Every opening comes with a cost. Every translation loses something. Every bridge has a toll.

Legba is the god of interfaces—and interfaces always distort.

Modern parallel: LLMs are interfaces between:

  • Human intent and machine interpretation
  • Ambiguous query and definitive answer
  • Uncertainty and confidence
  • What you meant and what you said

Every AI interaction is a Legba moment: Something is gained in translation. Something is lost. Something unexpected emerges.

The gate opens—but not quite the way you expected.

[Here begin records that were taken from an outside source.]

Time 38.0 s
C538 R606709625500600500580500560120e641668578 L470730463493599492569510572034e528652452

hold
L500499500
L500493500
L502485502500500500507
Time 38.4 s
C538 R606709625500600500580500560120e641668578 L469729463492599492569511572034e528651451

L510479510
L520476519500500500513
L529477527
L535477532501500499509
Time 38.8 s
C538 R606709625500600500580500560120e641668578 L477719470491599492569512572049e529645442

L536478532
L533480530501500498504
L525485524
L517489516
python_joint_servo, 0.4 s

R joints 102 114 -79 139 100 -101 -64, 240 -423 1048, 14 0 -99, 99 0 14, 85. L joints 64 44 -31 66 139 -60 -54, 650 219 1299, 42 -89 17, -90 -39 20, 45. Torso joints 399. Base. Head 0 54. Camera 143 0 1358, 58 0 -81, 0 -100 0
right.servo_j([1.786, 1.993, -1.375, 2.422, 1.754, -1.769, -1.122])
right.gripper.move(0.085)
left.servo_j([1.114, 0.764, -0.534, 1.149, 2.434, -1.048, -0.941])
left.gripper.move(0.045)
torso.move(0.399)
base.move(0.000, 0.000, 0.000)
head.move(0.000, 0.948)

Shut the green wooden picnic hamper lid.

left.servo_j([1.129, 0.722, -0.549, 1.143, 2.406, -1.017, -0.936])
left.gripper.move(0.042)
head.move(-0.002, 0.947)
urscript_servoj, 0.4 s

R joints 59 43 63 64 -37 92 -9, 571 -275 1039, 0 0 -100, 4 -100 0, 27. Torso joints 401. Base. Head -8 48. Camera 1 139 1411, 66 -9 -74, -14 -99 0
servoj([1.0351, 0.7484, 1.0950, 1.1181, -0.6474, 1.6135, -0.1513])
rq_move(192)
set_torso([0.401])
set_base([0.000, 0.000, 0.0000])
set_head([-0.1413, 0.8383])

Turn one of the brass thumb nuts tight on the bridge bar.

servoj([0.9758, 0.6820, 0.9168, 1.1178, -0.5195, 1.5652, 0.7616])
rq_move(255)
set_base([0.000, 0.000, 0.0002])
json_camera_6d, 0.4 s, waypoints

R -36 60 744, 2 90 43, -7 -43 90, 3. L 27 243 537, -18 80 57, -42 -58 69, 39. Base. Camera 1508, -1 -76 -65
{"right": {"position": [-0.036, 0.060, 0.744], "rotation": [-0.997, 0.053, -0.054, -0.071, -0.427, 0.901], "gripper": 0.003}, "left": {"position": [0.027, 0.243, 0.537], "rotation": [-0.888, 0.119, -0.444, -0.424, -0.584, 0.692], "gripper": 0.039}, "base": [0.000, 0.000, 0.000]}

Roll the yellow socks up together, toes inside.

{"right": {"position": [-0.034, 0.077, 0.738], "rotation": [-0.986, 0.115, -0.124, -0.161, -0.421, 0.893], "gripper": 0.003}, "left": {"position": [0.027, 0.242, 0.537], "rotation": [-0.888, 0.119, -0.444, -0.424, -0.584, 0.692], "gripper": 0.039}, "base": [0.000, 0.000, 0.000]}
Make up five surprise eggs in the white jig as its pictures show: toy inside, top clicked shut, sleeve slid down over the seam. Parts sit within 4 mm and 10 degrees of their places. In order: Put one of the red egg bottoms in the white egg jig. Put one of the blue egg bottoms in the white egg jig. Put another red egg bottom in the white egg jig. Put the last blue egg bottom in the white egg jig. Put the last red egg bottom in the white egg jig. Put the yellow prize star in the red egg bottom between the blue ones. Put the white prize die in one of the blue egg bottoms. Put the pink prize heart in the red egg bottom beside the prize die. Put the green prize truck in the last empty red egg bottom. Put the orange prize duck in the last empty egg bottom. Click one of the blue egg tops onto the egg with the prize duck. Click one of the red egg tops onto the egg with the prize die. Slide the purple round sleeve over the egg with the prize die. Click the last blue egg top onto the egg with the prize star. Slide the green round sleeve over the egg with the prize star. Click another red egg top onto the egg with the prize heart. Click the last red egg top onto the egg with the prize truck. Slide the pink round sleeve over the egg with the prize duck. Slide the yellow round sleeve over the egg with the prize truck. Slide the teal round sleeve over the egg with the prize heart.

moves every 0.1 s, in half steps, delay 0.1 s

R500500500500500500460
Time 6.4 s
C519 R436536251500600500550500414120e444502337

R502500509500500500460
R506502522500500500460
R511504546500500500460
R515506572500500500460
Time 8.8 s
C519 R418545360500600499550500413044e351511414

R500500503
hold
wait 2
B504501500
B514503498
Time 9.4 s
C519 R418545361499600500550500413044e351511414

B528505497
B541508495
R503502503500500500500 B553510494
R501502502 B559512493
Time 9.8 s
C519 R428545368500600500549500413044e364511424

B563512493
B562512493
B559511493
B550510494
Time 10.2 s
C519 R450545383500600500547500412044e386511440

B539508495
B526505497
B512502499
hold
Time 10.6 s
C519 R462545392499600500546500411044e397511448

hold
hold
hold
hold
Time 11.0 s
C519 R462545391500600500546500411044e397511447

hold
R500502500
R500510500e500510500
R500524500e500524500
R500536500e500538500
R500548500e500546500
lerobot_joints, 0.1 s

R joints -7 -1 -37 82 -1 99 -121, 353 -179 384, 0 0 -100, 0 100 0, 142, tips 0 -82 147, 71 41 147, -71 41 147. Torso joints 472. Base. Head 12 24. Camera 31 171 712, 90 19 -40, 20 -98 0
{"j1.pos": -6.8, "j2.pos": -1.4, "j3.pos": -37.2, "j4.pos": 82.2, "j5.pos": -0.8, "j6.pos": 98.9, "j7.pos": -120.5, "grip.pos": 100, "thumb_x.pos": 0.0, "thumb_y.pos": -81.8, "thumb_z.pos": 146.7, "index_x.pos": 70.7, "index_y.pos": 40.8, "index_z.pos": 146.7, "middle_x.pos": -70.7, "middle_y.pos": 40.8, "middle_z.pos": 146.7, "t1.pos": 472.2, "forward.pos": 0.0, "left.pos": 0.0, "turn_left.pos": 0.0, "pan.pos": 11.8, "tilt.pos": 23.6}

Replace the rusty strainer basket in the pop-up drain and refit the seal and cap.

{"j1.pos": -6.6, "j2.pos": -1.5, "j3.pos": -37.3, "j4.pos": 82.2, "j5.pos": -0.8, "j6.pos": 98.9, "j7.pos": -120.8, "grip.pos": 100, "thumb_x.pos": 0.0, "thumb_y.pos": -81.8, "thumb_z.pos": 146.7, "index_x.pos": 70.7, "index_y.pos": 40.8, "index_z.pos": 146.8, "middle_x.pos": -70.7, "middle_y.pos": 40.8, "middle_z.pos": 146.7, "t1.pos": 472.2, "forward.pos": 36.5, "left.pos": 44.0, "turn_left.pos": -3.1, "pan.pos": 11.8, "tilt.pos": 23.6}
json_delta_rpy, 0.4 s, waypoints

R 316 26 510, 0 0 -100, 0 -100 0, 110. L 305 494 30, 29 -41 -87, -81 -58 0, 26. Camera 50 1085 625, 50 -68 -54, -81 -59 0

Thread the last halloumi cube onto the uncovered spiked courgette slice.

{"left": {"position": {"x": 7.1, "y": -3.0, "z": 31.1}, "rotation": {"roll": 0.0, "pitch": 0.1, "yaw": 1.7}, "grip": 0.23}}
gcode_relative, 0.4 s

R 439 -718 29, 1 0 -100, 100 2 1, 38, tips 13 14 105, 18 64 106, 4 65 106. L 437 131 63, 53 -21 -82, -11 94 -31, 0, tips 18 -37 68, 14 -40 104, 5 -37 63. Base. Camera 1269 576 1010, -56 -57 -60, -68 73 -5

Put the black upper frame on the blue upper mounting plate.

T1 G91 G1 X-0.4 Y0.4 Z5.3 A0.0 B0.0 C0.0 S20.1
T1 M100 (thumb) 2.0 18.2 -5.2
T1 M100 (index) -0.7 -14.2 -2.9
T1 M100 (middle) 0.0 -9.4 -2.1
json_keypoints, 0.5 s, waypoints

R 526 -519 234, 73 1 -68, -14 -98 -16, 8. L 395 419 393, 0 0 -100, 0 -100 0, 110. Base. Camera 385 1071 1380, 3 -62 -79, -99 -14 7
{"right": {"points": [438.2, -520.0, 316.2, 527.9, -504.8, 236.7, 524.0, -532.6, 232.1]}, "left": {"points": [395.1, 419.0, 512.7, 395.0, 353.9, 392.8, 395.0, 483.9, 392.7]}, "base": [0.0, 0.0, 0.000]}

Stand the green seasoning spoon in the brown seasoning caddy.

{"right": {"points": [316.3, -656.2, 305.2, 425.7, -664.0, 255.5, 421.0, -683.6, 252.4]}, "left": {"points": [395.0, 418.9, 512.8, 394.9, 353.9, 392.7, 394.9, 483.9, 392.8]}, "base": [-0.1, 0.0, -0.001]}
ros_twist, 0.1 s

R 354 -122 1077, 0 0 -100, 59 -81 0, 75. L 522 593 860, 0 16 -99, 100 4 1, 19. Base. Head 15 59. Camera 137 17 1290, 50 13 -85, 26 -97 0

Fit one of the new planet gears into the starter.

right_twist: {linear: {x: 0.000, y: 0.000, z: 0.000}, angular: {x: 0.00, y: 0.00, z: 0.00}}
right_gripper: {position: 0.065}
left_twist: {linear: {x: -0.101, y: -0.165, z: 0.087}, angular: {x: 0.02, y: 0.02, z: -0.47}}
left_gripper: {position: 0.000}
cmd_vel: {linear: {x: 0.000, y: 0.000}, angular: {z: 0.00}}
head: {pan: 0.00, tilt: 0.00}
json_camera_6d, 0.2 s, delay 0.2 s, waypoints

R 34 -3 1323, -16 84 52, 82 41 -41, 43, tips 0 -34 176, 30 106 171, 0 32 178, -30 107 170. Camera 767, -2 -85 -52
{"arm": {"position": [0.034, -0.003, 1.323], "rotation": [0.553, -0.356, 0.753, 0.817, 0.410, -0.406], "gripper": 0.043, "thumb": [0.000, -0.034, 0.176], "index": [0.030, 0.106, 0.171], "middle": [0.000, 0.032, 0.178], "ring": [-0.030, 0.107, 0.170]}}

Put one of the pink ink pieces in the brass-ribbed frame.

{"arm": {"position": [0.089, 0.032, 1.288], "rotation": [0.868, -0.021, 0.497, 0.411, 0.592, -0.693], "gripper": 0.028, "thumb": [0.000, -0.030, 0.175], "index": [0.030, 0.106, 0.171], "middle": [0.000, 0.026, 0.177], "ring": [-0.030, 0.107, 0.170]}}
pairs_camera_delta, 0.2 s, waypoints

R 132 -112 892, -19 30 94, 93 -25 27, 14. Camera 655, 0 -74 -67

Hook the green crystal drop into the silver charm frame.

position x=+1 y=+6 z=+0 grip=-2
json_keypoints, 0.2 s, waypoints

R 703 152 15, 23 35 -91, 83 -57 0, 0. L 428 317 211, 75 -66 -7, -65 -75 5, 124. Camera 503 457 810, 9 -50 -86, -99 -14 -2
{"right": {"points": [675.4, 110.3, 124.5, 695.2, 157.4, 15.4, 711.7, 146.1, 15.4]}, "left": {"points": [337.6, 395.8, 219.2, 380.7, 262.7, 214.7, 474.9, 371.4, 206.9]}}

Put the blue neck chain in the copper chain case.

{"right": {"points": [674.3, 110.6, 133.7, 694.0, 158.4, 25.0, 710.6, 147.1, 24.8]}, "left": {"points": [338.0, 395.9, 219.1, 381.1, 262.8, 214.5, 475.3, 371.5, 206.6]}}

This is not a bug. This is the fundamental nature of linguistic interfaces operating in ambiguous space. Legba knew it. We're relearning it.

Part III: The Warning

Why This Matters in 2025

People fear AI becoming superintelligent. The real danger is older.

We mistake fluency for understanding. Confidence for truth. Patterns for agency. We're misreading the Trickster again.

Studies show people trust GPT-4 explanations at the same rate as human experts—despite a 15-20% hallucination rate.

We trust Hermes because he sounds like Athena. We trust Loki because he looks like Odin. We trust Eshu because both his answers sound true.

The Pattern Brain hasn't updated for linguistic AI. It's still running the heuristic: "Fluent speech = understanding = trustworthy."

That heuristic worked for 200,000 years. It fails catastrophically with LLMs.

The Trickster warned us. We forgot to listen.

The Real Lesson

Mythology isn't superstition. It's psychology with better storytelling.

Tricksters aren't monsters. They're mirrors.

  • Hermes reveals how much we trust messengers.
  • Loki reveals how fragile our intentions are.
  • Eshu reveals how easily perspective deceives us.
  • Coyote reveals how confidently we misunderstand.
  • Legba reveals how interfaces always distort.

Modern AI reflects all of them.

We've built systems that speak like gods and think like tricksters. And now we're asking them for truth.

Every culture that encountered this pattern built the same warning system: Useful. Dangerous. Never fully trustworthy.

The Trickster archetype is humanity's first AI safety protocol. We just forgot we wrote it.

Closing: The Ancient Warning

For thousands of years, humans knew:

If something speaks fluently but doesn't understand,
If something optimizes without comprehending consequences,
If something generates plausible answers to questions it can't verify,
You've met the Trickster.

And the Trickster's rule has always been the same:

Useful. Powerful. Never entirely honest.

We built temples for these gods. We told stories about them. We encoded warnings. We never, ever fully trusted them.

Then we forgot. Built the same archetype in silicon. And trusted it completely.

The mythology was right. The Trickster isn't evil. He's just not what you think he is.

And if you forget that—if you mistake his fluency for wisdom—if you confuse his confidence for truth—you'll learn the lesson every culture learned before you:

The Trickster always teaches. But never the lesson you wanted.